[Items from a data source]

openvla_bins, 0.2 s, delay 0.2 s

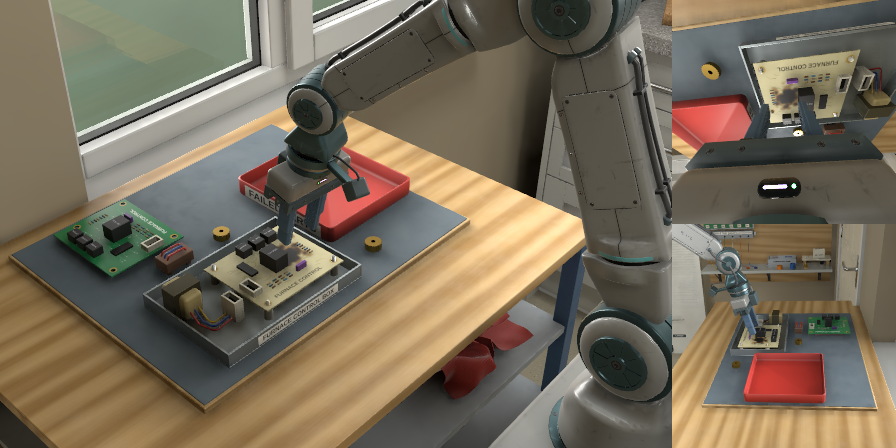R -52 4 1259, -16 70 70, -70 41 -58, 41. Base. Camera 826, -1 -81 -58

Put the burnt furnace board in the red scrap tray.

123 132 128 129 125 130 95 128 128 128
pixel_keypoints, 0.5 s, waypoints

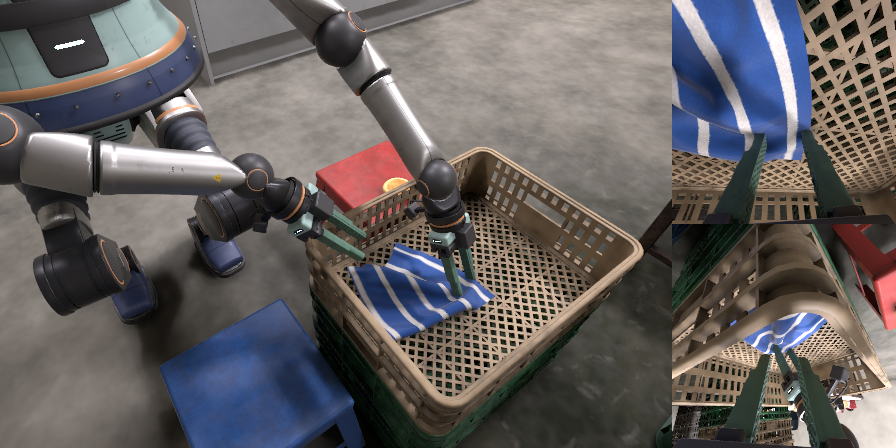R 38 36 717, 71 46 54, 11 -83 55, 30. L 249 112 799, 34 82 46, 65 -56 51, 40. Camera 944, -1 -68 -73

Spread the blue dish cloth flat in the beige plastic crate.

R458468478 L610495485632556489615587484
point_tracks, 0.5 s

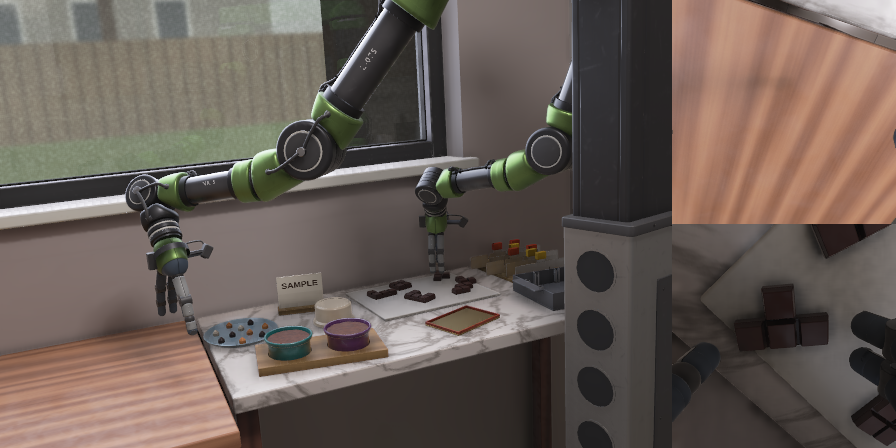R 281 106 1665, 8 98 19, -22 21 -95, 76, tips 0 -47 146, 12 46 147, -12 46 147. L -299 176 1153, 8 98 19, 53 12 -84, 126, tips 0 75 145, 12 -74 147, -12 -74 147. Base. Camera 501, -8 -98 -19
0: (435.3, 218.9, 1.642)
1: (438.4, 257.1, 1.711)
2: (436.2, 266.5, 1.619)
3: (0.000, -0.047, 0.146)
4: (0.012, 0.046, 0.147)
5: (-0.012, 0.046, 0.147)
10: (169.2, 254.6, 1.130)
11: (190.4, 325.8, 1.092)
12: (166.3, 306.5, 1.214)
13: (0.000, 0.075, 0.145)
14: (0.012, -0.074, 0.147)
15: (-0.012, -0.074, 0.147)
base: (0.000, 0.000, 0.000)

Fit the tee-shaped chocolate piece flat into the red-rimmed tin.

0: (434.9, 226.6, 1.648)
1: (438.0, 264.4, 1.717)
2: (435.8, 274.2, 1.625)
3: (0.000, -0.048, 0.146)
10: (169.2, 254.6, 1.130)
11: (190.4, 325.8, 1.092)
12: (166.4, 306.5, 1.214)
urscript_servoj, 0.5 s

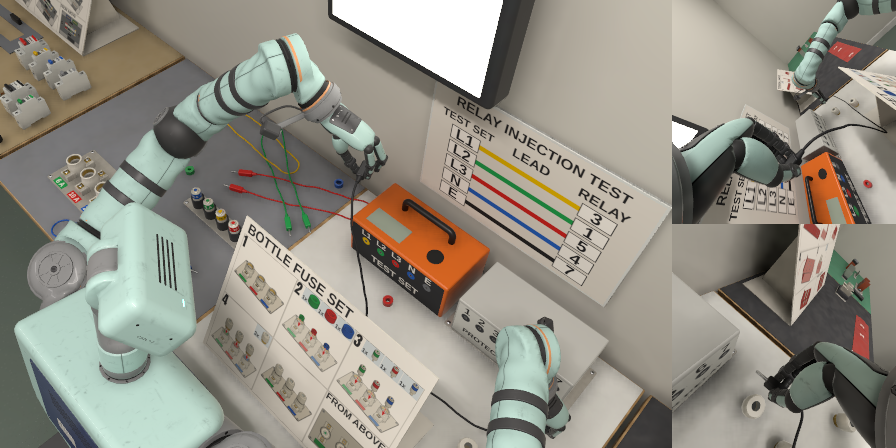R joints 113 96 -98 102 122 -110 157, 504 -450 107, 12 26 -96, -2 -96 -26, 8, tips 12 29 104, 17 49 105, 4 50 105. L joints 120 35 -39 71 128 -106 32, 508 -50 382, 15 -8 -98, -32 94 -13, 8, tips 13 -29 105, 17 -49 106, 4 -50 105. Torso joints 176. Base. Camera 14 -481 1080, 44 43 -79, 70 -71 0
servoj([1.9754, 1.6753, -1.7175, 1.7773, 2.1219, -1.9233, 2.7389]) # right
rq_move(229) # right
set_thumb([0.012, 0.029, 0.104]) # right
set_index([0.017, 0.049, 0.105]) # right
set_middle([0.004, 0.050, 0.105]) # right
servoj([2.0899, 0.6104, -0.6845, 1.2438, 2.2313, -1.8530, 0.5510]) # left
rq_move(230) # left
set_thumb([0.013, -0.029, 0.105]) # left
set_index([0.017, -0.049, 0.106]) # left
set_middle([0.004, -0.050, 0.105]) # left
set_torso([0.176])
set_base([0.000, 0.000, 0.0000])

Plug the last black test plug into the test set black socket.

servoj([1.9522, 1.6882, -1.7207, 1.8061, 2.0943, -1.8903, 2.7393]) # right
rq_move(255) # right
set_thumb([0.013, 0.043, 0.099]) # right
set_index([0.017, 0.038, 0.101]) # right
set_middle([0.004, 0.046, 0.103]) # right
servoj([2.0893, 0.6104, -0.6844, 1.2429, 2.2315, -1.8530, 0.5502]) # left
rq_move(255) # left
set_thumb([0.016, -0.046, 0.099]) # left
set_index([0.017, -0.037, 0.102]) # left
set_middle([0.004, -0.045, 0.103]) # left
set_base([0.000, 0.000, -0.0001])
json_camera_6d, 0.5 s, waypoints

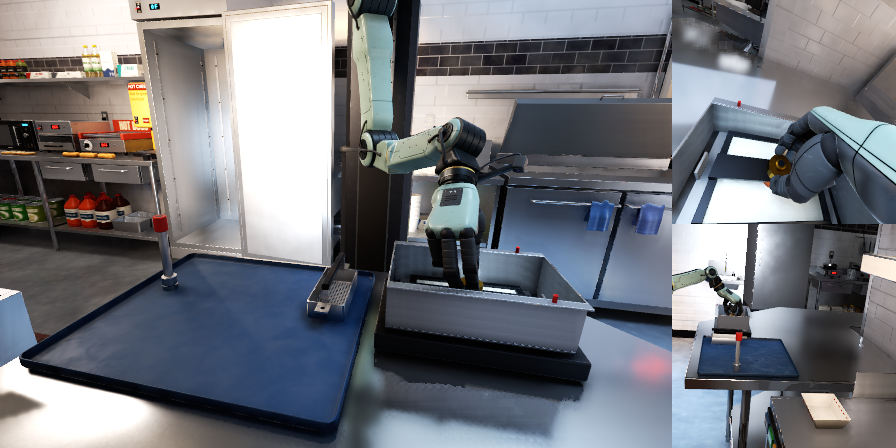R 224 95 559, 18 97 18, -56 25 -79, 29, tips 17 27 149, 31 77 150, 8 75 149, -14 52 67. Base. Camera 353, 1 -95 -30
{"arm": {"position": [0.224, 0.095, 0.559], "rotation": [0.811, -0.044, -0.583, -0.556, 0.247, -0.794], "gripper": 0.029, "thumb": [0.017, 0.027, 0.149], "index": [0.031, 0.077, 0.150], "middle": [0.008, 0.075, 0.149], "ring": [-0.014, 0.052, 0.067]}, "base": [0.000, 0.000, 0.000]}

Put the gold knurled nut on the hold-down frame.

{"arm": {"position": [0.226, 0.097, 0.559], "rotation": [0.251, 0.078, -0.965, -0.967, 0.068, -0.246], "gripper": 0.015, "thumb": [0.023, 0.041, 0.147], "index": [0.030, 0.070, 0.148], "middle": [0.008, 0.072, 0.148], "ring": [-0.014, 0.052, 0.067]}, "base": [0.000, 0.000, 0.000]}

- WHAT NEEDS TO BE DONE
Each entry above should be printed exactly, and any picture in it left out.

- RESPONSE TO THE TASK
openvla_bins, 0.2 s, delay 0.2 s

R -52 4 1259, -16 70 70, -70 41 -58, 41. Base. Camera 826, -1 -81 -58

Put the burnt furnace board in the red scrap tray.

123 132 128 129 125 130 95 128 128 128
pixel_keypoints, 0.5 s, waypoints

R 38 36 717, 71 46 54, 11 -83 55, 30. L 249 112 799, 34 82 46, 65 -56 51, 40. Camera 944, -1 -68 -73

Spread the blue dish cloth flat in the beige plastic crate.

R458468478 L610495485632556489615587484
point_tracks, 0.5 s

R 281 106 1665, 8 98 19, -22 21 -95, 76, tips 0 -47 146, 12 46 147, -12 46 147. L -299 176 1153, 8 98 19, 53 12 -84, 126, tips 0 75 145, 12 -74 147, -12 -74 147. Base. Camera 501, -8 -98 -19
0: (435.3, 218.9, 1.642)
1: (438.4, 257.1, 1.711)
2: (436.2, 266.5, 1.619)
3: (0.000, -0.047, 0.146)
4: (0.012, 0.046, 0.147)
5: (-0.012, 0.046, 0.147)
10: (169.2, 254.6, 1.130)
11: (190.4, 325.8, 1.092)
12: (166.3, 306.5, 1.214)
13: (0.000, 0.075, 0.145)
14: (0.012, -0.074, 0.147)
15: (-0.012, -0.074, 0.147)
base: (0.000, 0.000, 0.000)

Fit the tee-shaped chocolate piece flat into the red-rimmed tin.

0: (434.9, 226.6, 1.648)
1: (438.0, 264.4, 1.717)
2: (435.8, 274.2, 1.625)
3: (0.000, -0.048, 0.146)
10: (169.2, 254.6, 1.130)
11: (190.4, 325.8, 1.092)
12: (166.4, 306.5, 1.214)
urscript_servoj, 0.5 s

R joints 113 96 -98 102 122 -110 157, 504 -450 107, 12 26 -96, -2 -96 -26, 8, tips 12 29 104, 17 49 105, 4 50 105. L joints 120 35 -39 71 128 -106 32, 508 -50 382, 15 -8 -98, -32 94 -13, 8, tips 13 -29 105, 17 -49 106, 4 -50 105. Torso joints 176. Base. Camera 14 -481 1080, 44 43 -79, 70 -71 0
servoj([1.9754, 1.6753, -1.7175, 1.7773, 2.1219, -1.9233, 2.7389]) # right
rq_move(229) # right
set_thumb([0.012, 0.029, 0.104]) # right
set_index([0.017, 0.049, 0.105]) # right
set_middle([0.004, 0.050, 0.105]) # right
servoj([2.0899, 0.6104, -0.6845, 1.2438, 2.2313, -1.8530, 0.5510]) # left
rq_move(230) # left
set_thumb([0.013, -0.029, 0.105]) # left
set_index([0.017, -0.049, 0.106]) # left
set_middle([0.004, -0.050, 0.105]) # left
set_torso([0.176])
set_base([0.000, 0.000, 0.0000])

Plug the last black test plug into the test set black socket.

servoj([1.9522, 1.6882, -1.7207, 1.8061, 2.0943, -1.8903, 2.7393]) # right
rq_move(255) # right
set_thumb([0.013, 0.043, 0.099]) # right
set_index([0.017, 0.038, 0.101]) # right
set_middle([0.004, 0.046, 0.103]) # right
servoj([2.0893, 0.6104, -0.6844, 1.2429, 2.2315, -1.8530, 0.5502]) # left
rq_move(255) # left
set_thumb([0.016, -0.046, 0.099]) # left
set_index([0.017, -0.037, 0.102]) # left
set_middle([0.004, -0.045, 0.103]) # left
set_base([0.000, 0.000, -0.0001])
json_camera_6d, 0.5 s, waypoints

R 224 95 559, 18 97 18, -56 25 -79, 29, tips 17 27 149, 31 77 150, 8 75 149, -14 52 67. Base. Camera 353, 1 -95 -30
{"arm": {"position": [0.224, 0.095, 0.559], "rotation": [0.811, -0.044, -0.583, -0.556, 0.247, -0.794], "gripper": 0.029, "thumb": [0.017, 0.027, 0.149], "index": [0.031, 0.077, 0.150], "middle": [0.008, 0.075, 0.149], "ring": [-0.014, 0.052, 0.067]}, "base": [0.000, 0.000, 0.000]}

Put the gold knurled nut on the hold-down frame.

{"arm": {"position": [0.226, 0.097, 0.559], "rotation": [0.251, 0.078, -0.965, -0.967, 0.068, -0.246], "gripper": 0.015, "thumb": [0.023, 0.041, 0.147], "index": [0.030, 0.070, 0.148], "middle": [0.008, 0.072, 0.148], "ring": [-0.014, 0.052, 0.067]}, "base": [0.000, 0.000, 0.000]}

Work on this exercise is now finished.